Sore itu, Kamis, 8 Mei 2025, langit di atas Medan Labuhan menggantung kelabu. Jalan Ileng, Gang Mangga, seperti biasa tak banyak bicara. Tapi di balik tenangnya lorong-lorong itu, nyala bahaya terus berdenyut. Tepat pukul 16.00 WIB, tim dari Unit 3 Subdit II Ditresnarkoba Polda Sumut membekuk seorang pemuda berinisial MFR, 29 tahun, di sebuah rumah sempit di ujung gang.

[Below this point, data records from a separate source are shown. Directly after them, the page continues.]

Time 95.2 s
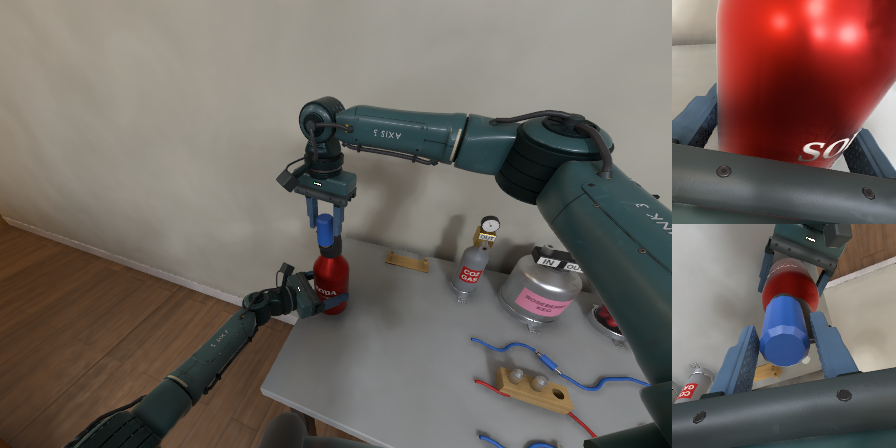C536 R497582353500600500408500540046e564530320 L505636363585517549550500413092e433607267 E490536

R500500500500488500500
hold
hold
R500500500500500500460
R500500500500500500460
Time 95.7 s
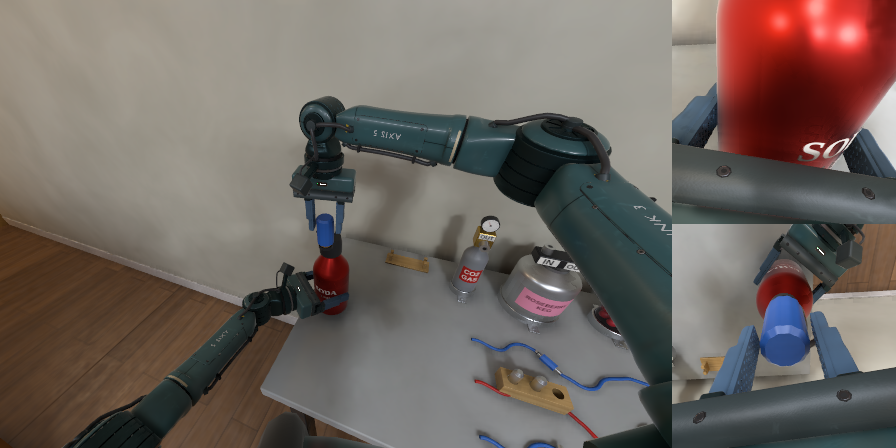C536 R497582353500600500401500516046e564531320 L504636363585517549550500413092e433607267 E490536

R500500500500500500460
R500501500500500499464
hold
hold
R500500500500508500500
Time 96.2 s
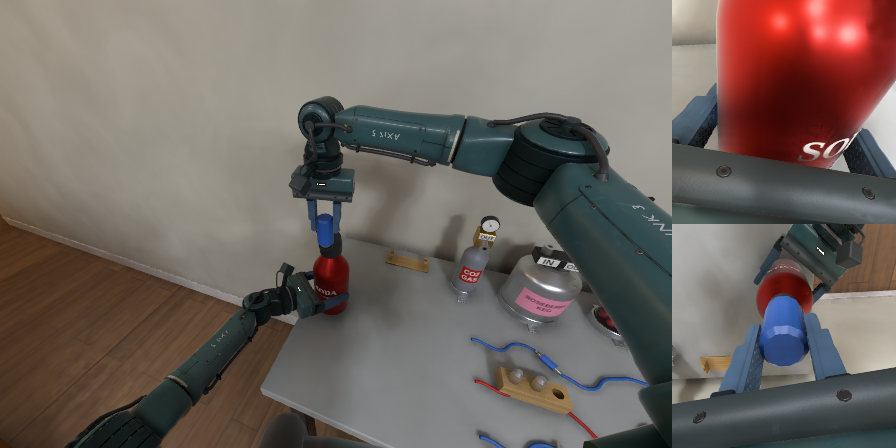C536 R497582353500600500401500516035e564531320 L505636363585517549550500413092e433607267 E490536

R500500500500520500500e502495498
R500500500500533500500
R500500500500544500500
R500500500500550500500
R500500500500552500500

MFR tidak membawa senjata tajam, tidak sedang menyiapkan aksi tawuran, tapi di dalam saku dan dompet kecilnya ada dua belas paket sabu seberat 11,2 gram. Zat bening mematikan yang dalam diamnya mampu membakar banyak hal—termasuk akal sehat dan masa depan.

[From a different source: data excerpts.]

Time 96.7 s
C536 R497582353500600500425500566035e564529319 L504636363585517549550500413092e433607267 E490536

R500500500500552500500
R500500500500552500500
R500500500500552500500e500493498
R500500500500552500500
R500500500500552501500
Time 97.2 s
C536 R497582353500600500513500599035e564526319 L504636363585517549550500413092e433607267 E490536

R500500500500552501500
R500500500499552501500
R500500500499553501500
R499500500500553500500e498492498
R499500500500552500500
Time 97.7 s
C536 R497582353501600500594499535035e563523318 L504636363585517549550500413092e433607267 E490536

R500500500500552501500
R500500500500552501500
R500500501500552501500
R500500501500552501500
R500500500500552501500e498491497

Di hadapan petugas, MFR mengaku hanya kaki tangan. Sabu itu, katanya, berasal dari seseorang berinisial S—masih dalam penyelidikan. Dari setiap gram, ia mendapat upah seratus ribu rupiah. Uang cepat untuk hidup sempit. Tapi dari kristal itulah banyak kekerasan bermula. Tawuran, yang dulu soal ego dan wilayah, kini lebih sering dipicu oleh ilusi dan paranoia akibat pengaruh narkoba.
Di gang-gang seperti ini, sabu tak hanya dijual. Ia disedot malam-malam, lalu meletupkan emosi yang tak terkendali. Anak-anak muda berubah jadi pejuang jalanan, bukan karena dendam, tapi karena pikirannya telah disulap jadi padang tempur. Mereka membawa batu, besi, bahkan parang. Tawuran pun terjadi, bukan karena alasan, tapi karena kehilangan akal.
Direktur Reserse Narkoba Polda Sumut, Kombes Pol Dr. Jean Calvijn Simanjuntak, S.I.K., M.H., menyebut bahwa pengungkapan seperti ini adalah bagian dari ikhtiar lebih besar: memutus rantai narkoba dan kekerasan. Sebab sabu bukan cuma soal hukum, tapi soal kemanusiaan yang terkoyak.
Kini MFR diamankan, barang bukti telah dikirim ke laboratorium forensik. Tapi lorong-lorong gelap tetap menyimpan potensi meledak. Karena di balik tiap tawuran yang viral, bisa jadi ada kristal sabu yang sebelumnya dibakar diam-diam.